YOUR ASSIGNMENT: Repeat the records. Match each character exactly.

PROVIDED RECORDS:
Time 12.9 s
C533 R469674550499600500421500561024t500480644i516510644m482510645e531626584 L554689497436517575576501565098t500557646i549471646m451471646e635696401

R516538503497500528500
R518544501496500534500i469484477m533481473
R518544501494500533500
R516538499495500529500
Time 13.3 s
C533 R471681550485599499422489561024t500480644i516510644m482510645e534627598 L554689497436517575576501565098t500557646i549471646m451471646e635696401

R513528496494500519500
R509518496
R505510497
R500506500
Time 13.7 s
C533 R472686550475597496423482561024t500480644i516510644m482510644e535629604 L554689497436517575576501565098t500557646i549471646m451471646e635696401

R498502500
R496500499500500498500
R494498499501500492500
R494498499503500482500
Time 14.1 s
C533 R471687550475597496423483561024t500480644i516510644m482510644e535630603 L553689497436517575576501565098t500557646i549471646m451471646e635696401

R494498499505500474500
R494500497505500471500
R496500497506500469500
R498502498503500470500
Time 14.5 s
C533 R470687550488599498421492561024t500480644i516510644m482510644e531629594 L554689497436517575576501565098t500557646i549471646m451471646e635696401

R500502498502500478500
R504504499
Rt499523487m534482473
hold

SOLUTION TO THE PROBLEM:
Time 12.9 s
C533 R469674550499600500421500561024t500480644i516510644m482510645e531626584 L554689497436517575576501565098t500557646i549471646m451471646e635696401

R516538503497500528500
R518544501496500534500i469484477m533481473
R518544501494500533500
R516538499495500529500
Time 13.3 s
C533 R471681550485599499422489561024t500480644i516510644m482510645e534627598 L554689497436517575576501565098t500557646i549471646m451471646e635696401

R513528496494500519500
R509518496
R505510497
R500506500
Time 13.7 s
C533 R472686550475597496423482561024t500480644i516510644m482510644e535629604 L554689497436517575576501565098t500557646i549471646m451471646e635696401

R498502500
R496500499500500498500
R494498499501500492500
R494498499503500482500
Time 14.1 s
C533 R471687550475597496423483561024t500480644i516510644m482510644e535630603 L553689497436517575576501565098t500557646i549471646m451471646e635696401

R494498499505500474500
R494500497505500471500
R496500497506500469500
R498502498503500470500
Time 14.5 s
C533 R470687550488599498421492561024t500480644i516510644m482510644e531629594 L554689497436517575576501565098t500557646i549471646m451471646e635696401

R500502498502500478500
R504504499
Rt499523487m534482473
hold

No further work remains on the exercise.